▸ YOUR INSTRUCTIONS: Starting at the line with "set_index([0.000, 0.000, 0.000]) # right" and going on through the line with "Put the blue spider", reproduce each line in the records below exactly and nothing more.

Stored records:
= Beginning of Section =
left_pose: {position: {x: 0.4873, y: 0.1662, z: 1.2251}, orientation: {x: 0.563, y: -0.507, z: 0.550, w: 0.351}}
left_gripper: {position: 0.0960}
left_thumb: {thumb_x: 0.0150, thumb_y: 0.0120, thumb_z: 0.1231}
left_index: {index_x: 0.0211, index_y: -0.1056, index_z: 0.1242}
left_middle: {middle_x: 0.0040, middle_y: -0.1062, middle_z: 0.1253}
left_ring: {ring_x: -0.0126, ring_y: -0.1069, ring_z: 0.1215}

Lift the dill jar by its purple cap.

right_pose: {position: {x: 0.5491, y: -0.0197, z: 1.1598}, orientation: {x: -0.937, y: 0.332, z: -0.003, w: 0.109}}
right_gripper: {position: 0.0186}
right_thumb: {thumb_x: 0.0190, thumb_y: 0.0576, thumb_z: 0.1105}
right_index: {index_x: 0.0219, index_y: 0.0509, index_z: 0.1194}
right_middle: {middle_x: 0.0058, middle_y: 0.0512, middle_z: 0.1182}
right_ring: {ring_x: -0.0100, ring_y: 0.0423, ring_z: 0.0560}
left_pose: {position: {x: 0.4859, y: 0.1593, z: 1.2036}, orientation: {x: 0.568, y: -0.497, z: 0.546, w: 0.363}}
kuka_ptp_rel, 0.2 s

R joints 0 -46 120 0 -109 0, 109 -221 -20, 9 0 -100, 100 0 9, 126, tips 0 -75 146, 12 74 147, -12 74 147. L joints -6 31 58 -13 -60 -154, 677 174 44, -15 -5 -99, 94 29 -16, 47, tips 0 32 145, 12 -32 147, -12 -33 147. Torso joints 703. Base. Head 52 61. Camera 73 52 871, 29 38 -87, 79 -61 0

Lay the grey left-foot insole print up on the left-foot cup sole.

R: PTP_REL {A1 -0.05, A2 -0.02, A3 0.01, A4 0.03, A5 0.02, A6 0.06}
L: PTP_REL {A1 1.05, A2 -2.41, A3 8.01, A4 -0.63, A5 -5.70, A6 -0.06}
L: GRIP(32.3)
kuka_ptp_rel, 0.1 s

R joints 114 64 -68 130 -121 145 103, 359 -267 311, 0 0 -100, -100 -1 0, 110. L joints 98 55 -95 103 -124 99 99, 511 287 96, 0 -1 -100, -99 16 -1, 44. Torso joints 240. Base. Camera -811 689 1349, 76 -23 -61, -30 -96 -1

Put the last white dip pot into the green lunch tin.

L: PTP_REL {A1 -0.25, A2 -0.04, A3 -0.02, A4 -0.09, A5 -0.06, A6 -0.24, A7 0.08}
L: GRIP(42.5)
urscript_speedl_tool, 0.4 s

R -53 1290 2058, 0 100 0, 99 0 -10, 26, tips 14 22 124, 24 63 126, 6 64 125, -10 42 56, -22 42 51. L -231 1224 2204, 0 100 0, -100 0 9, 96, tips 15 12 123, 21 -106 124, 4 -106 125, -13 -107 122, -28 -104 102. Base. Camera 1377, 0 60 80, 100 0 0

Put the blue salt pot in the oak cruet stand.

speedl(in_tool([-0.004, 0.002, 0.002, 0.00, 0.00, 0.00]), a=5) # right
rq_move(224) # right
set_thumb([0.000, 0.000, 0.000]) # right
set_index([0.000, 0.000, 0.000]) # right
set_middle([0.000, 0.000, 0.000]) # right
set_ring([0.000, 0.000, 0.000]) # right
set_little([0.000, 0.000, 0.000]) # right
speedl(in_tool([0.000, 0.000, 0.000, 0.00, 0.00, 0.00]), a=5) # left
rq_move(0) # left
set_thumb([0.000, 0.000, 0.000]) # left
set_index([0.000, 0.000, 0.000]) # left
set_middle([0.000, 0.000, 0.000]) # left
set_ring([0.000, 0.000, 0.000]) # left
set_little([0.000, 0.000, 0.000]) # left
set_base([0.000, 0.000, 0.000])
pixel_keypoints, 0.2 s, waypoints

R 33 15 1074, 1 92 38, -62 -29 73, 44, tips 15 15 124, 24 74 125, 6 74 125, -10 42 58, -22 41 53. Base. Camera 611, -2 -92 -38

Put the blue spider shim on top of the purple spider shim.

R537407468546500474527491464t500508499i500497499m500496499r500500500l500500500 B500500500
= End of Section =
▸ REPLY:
set_index([0.000, 0.000, 0.000]) # right
set_middle([0.000, 0.000, 0.000]) # right
set_ring([0.000, 0.000, 0.000]) # right
set_little([0.000, 0.000, 0.000]) # right
speedl(in_tool([0.000, 0.000, 0.000, 0.00, 0.00, 0.00]), a=5) # left
rq_move(0) # left
set_thumb([0.000, 0.000, 0.000]) # left
set_index([0.000, 0.000, 0.000]) # left
set_middle([0.000, 0.000, 0.000]) # left
set_ring([0.000, 0.000, 0.000]) # left
set_little([0.000, 0.000, 0.000]) # left
set_base([0.000, 0.000, 0.000])
pixel_keypoints, 0.2 s, waypoints

R 33 15 1074, 1 92 38, -62 -29 73, 44, tips 15 15 124, 24 74 125, 6 74 125, -10 42 58, -22 41 53. Base. Camera 611, -2 -92 -38

Put the blue spider shim on top of the purple spider shim.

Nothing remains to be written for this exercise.